国際交流基金賞50周年記念 千 玄室さんからのメッセージ

平成7(1995)年度 国際交流基金賞
茶道裏千家前家元
千 玄室
[日本]
国際交流基金賞五十周年記念メッセージ
グローバルな地球規模の人々や文化・芸術の交流を目指した国際交流基金が誕生してから五十年の歳月が経過いたしました。その間の活動は、人々の注目を集めるものから目に見えない活動まで、素晴らしい成果を上げてきたことと思います。戦後日本の復活や立て直しのため、経済的支援と日本固有の伝統文化や芸術振興のための役割は、特に大きなものがあったと言わざるを得ません。
私は、茶道文化という伝統的総合文化を世界に紹介、布教し、多くの方々に少しでも深く理解していただきたいと、戦後すぐの昭和二十六年(1951)のアメリカを最初に、昭和三十年(1955)より令和五年の今日まで、訪問した国は七十ケ国に三百回に及ぶ訪問をし、一碗の茶を以て世界平和への祈りを果たしてまいりました。私の人生のターゲットは「一碗からピースフルネスを」ということです。

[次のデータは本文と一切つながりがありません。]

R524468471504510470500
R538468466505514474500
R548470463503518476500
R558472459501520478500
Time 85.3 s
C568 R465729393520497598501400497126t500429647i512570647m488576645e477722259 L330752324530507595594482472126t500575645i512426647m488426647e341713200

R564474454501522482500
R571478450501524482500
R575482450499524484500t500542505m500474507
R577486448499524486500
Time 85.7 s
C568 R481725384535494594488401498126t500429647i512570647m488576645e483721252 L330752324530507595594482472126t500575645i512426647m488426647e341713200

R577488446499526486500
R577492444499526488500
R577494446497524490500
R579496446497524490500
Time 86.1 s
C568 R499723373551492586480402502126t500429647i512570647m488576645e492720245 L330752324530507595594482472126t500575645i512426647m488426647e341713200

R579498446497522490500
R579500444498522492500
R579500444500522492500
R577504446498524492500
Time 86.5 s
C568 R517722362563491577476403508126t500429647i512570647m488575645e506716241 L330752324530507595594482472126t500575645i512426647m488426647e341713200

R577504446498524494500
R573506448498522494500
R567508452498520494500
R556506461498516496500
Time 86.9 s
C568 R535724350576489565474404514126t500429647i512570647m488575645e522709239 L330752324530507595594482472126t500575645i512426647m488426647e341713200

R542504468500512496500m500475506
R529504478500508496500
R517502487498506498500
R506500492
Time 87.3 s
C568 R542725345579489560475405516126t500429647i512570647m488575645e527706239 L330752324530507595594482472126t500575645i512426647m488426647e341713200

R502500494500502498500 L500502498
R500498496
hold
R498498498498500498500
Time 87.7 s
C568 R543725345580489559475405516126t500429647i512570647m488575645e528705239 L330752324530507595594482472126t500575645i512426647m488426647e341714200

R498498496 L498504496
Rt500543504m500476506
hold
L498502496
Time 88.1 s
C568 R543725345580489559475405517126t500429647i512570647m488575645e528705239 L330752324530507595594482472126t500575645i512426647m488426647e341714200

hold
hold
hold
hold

お陰様で世界各国に茶道を習得し、色々な協会や宗教寺院を通じて、茶道の理解者が増え、ハワイ大学をはじめとする米国や中国、ポーランドなどで茶道がクレジットになっている大学もございます。また、日本文化の代表としての茶道研究を始める学生も増えつつあります。私も、その功績で、平成七年(1995)に国際交流基金賞を頂き、恐縮すると同時にありがたいことだと存じております。
裏千家15代・前家元
千 玄室
(原文 日本語)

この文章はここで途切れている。